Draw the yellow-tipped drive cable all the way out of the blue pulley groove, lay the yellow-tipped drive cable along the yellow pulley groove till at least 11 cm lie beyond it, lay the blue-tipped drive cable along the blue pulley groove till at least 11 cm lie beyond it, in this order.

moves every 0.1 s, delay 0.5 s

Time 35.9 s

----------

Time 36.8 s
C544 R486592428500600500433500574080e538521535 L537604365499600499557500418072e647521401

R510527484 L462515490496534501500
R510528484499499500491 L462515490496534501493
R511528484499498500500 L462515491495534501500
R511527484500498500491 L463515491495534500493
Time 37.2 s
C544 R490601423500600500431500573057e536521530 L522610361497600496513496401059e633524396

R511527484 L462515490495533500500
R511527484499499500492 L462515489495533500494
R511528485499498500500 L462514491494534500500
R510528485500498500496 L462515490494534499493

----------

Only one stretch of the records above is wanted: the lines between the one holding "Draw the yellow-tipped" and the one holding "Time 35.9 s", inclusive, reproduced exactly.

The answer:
Draw the yellow-tipped drive cable all the way out of the blue pulley groove, lay the yellow-tipped drive cable along the yellow pulley groove till at least 11 cm lie beyond it, lay the blue-tipped drive cable along the blue pulley groove till at least 11 cm lie beyond it, in this order.

moves every 0.1 s, delay 0.5 s

Time 35.9 s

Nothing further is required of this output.